Franklin Templeton MF had shut six debt mutual fund schemes on April 23, citing redemption pressures and lack of liquidity in the bond market.
A division bench on Saturday ruled that while it will not interfere in the decision taken by the trustees on April 23, consent by its unit holders will be required.
“We hold and declare that the decision of the trustees (Franklin Templeton Trustee Services Pvt Ltd) to wind up the six schemes... by taking recourse to sub-clause (a) of clause (2) of Regulation 39 of the mutual funds regulations cannot be implemented unless the consent of the unit-holders is obtained in accordance with sub-clause (c) of clause (15) of Regulation 18,’’ the bench said.
Under Sebi’s mutual fund regulations, trustees should obtain consent of the unit holders to wind up or prematurely redeem the units.
In a 336-page order, Chief Justice Abhay S Oka and Justice Ashok S Kinagi also directed the Securities and Exchange Board of India (Sebi) to examine the report submitted by the forensic auditor and take a decision on further action. This decision shall be taken within six weeks from the date of the receipt of the forensic audit report.
The market regulator had earlier appointed Chokshi & Chokshi to conduct a forensic audit on the six schemes.
The Karnataka high court also pulled up the market regulator. “Sebi should have been prompt and proactive especially when this is perhaps the first case of winding up under Regulation 39(2)(a).
“As a watchdog, Sebi was expected to play a very proactive role ... The investors/unit-holders of the said schemes will be justified in their criticism that Sebi was a silent spectator,’’ the bench said.

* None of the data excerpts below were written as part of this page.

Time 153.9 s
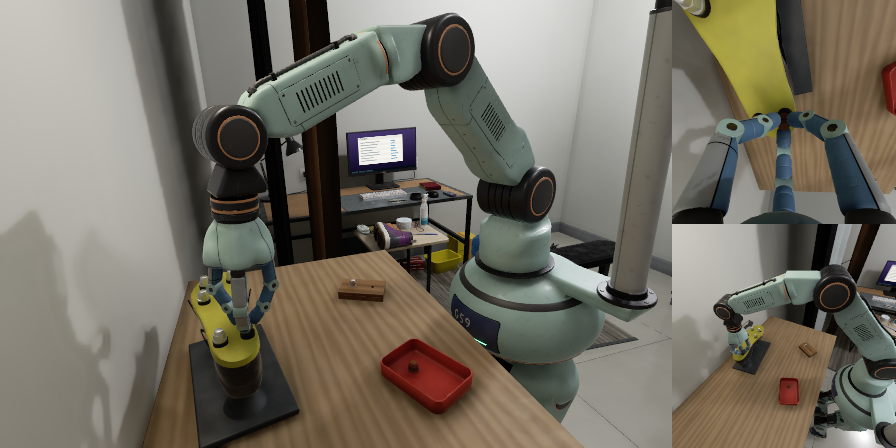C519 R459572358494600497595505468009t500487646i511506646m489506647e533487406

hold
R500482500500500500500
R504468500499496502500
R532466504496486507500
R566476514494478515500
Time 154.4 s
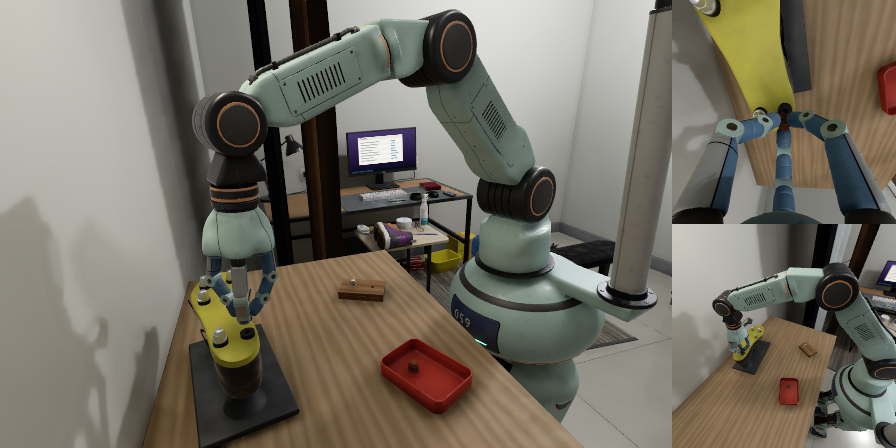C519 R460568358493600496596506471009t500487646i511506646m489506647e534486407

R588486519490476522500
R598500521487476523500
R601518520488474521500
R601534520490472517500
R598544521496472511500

Janak Dwarkadas, the counsel representing the AMC and trustees, prayed for a stay on the operation of the judgment so as to appeal the order.
“Considering the nature of issues involved, we deem it appropriate to stay the operation of the final judgment and order for a period of six weeks from today subject to the condition that none of the respondents will take any steps to implement or to act upon the impugned notices dated April 23 2020 and May 20 2020.”
During these six weeks, there will not be any redemptions or borrowings for the six schemes.